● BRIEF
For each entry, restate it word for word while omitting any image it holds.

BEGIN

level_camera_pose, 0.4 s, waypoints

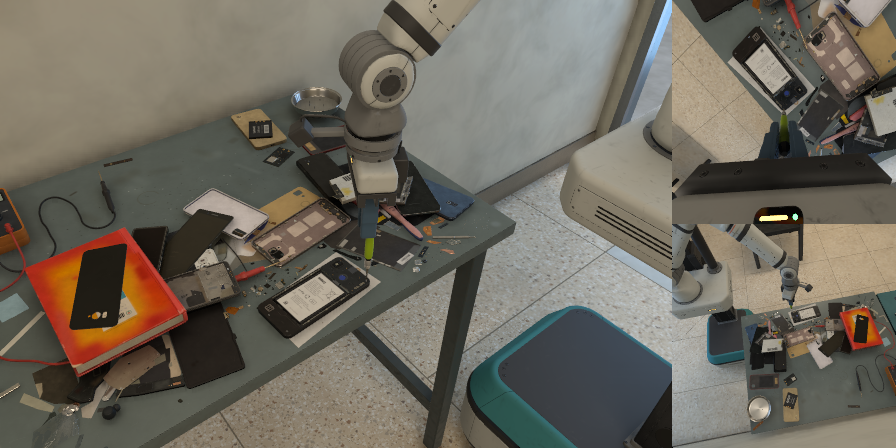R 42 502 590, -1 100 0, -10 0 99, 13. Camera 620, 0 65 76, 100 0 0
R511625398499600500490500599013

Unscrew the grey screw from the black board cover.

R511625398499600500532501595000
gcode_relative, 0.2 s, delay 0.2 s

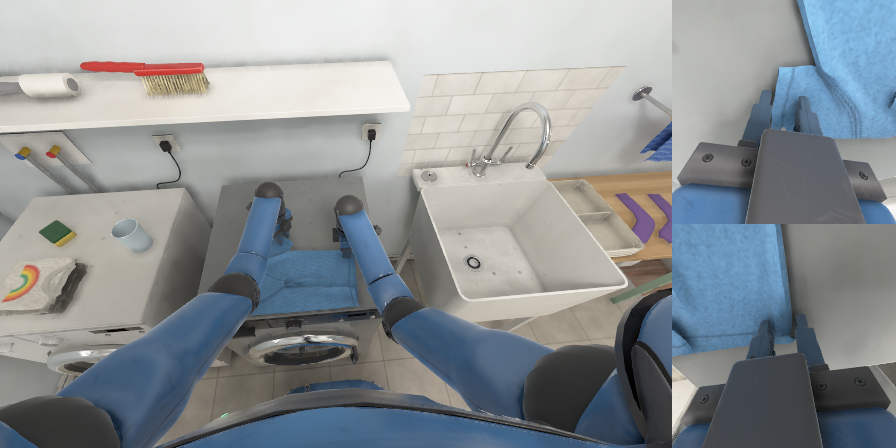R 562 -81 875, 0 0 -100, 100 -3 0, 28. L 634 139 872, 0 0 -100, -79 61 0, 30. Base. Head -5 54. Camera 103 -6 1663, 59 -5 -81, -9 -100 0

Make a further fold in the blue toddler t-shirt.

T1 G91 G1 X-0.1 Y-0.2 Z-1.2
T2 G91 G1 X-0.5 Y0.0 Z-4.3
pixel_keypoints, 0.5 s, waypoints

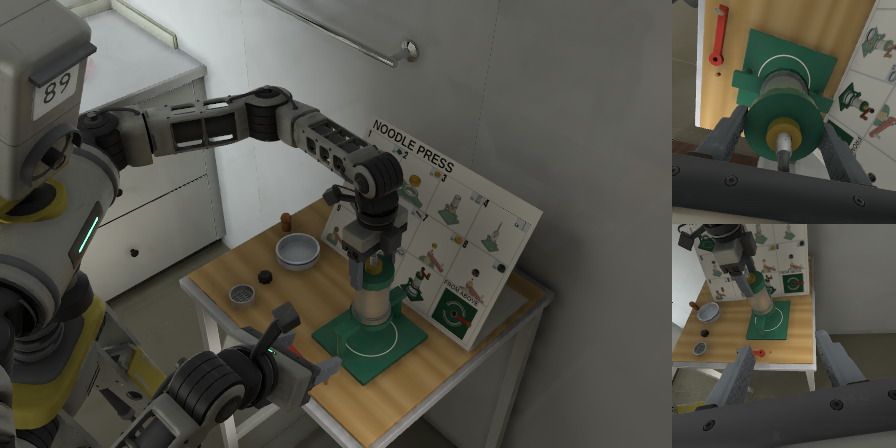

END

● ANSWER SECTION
level_camera_pose, 0.4 s, waypoints

R 42 502 590, -1 100 0, -10 0 99, 13. Camera 620, 0 65 76, 100 0 0
R511625398499600500490500599013

Unscrew the grey screw from the black board cover.

R511625398499600500532501595000
gcode_relative, 0.2 s, delay 0.2 s

R 562 -81 875, 0 0 -100, 100 -3 0, 28. L 634 139 872, 0 0 -100, -79 61 0, 30. Base. Head -5 54. Camera 103 -6 1663, 59 -5 -81, -9 -100 0

Make a further fold in the blue toddler t-shirt.

T1 G91 G1 X-0.1 Y-0.2 Z-1.2
T2 G91 G1 X-0.5 Y0.0 Z-4.3
pixel_keypoints, 0.5 s, waypoints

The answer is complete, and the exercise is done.